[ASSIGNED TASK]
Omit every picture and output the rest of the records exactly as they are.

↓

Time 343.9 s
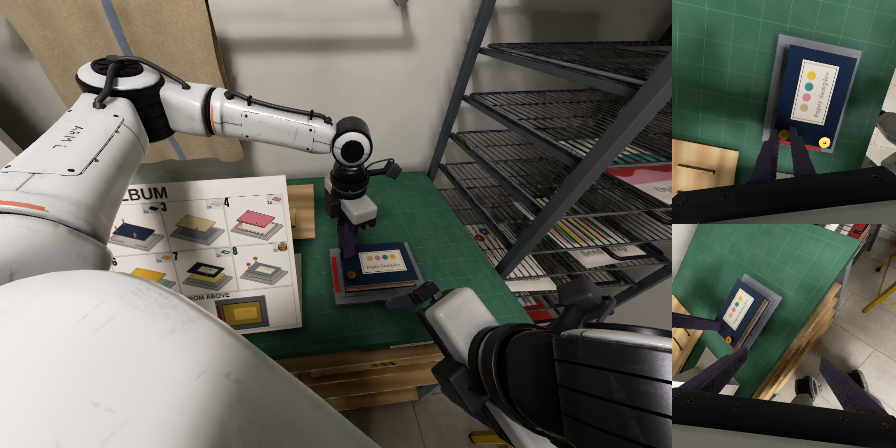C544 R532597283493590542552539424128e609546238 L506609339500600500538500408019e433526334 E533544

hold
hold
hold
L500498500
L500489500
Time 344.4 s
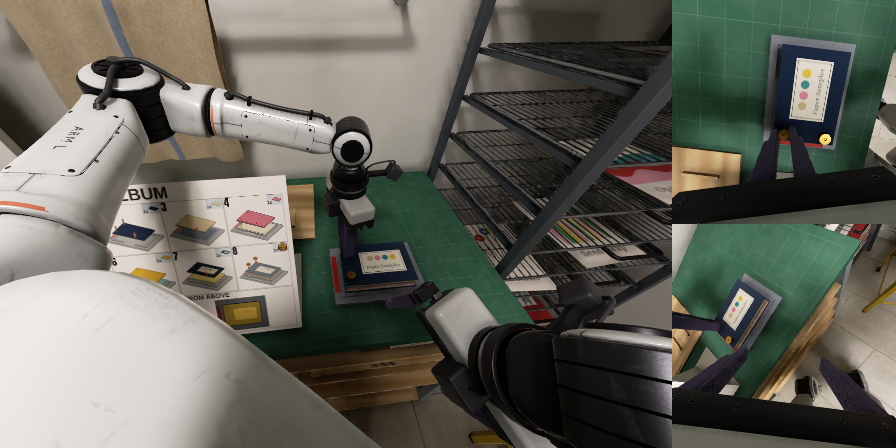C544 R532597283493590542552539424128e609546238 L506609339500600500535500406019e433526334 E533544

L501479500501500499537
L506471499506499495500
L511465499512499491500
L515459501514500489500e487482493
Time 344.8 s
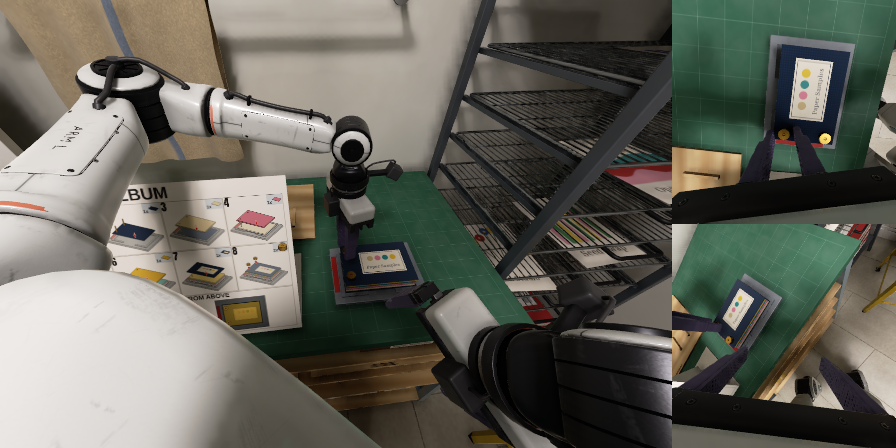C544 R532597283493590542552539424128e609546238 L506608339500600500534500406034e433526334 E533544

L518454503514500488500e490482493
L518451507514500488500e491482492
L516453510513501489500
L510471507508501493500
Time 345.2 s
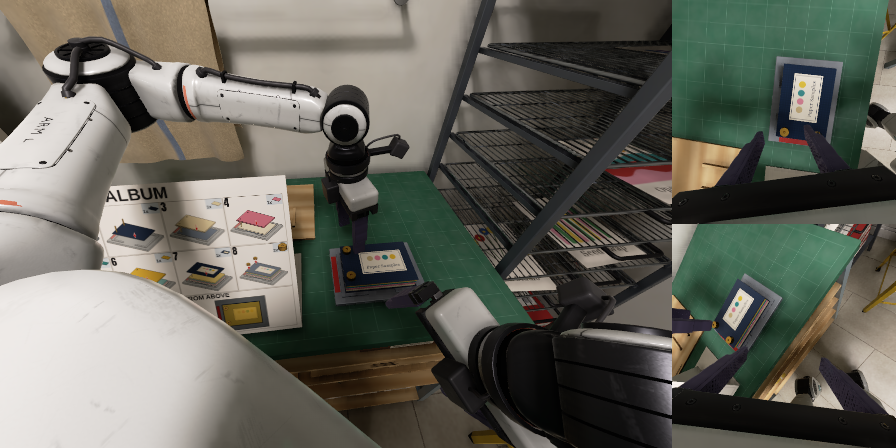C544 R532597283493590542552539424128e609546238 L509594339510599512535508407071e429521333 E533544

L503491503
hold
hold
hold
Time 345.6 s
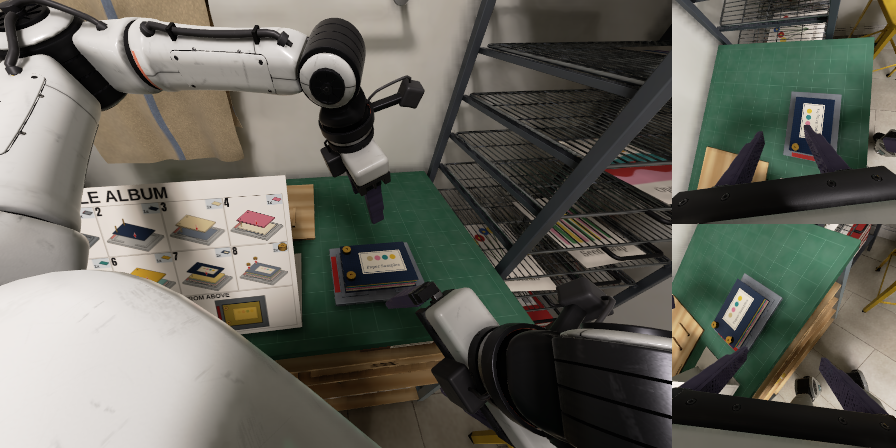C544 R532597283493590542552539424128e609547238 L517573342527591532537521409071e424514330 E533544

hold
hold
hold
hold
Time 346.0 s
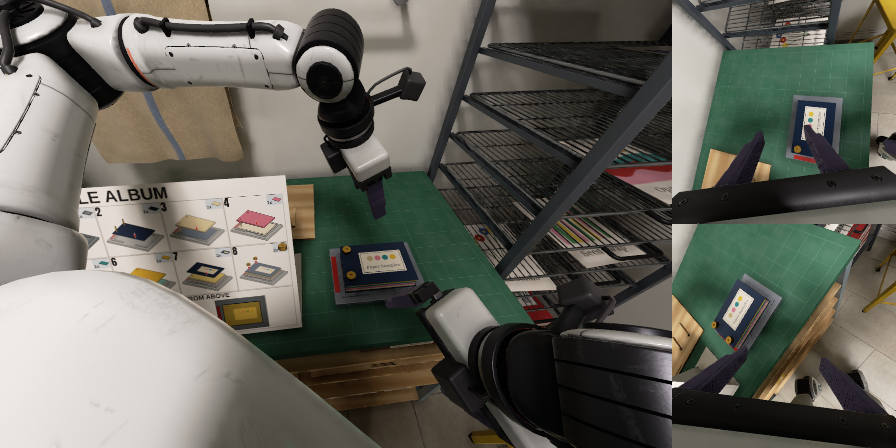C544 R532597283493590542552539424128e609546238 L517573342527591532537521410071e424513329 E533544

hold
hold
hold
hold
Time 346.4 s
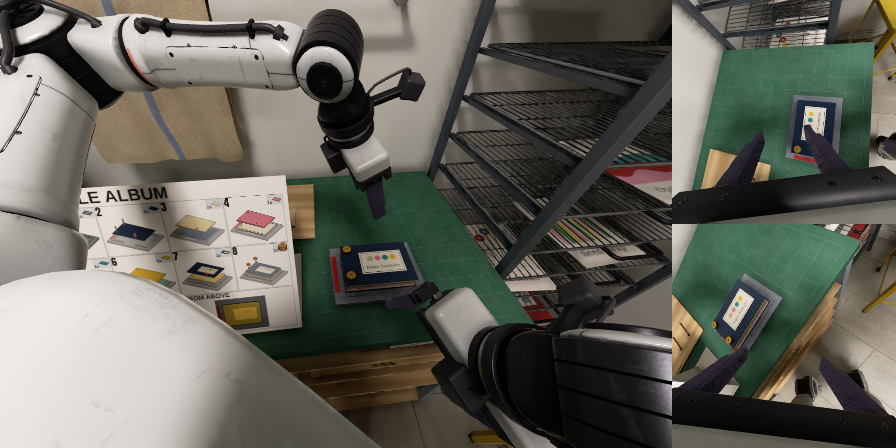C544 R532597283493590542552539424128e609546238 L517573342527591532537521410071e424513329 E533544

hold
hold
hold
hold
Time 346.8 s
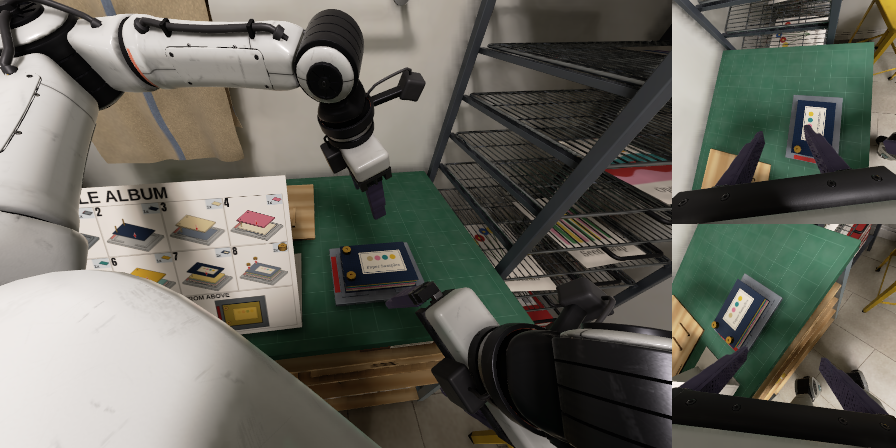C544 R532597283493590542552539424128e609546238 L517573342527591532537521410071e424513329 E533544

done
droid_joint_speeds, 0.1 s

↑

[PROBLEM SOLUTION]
Time 343.9 s
C544 R532597283493590542552539424128e609546238 L506609339500600500538500408019e433526334 E533544

hold
hold
hold
L500498500
L500489500
Time 344.4 s
C544 R532597283493590542552539424128e609546238 L506609339500600500535500406019e433526334 E533544

L501479500501500499537
L506471499506499495500
L511465499512499491500
L515459501514500489500e487482493
Time 344.8 s
C544 R532597283493590542552539424128e609546238 L506608339500600500534500406034e433526334 E533544

L518454503514500488500e490482493
L518451507514500488500e491482492
L516453510513501489500
L510471507508501493500
Time 345.2 s
C544 R532597283493590542552539424128e609546238 L509594339510599512535508407071e429521333 E533544

L503491503
hold
hold
hold
Time 345.6 s
C544 R532597283493590542552539424128e609547238 L517573342527591532537521409071e424514330 E533544

hold
hold
hold
hold
Time 346.0 s
C544 R532597283493590542552539424128e609546238 L517573342527591532537521410071e424513329 E533544

hold
hold
hold
hold
Time 346.4 s
C544 R532597283493590542552539424128e609546238 L517573342527591532537521410071e424513329 E533544

hold
hold
hold
hold
Time 346.8 s
C544 R532597283493590542552539424128e609546238 L517573342527591532537521410071e424513329 E533544

done
droid_joint_speeds, 0.1 s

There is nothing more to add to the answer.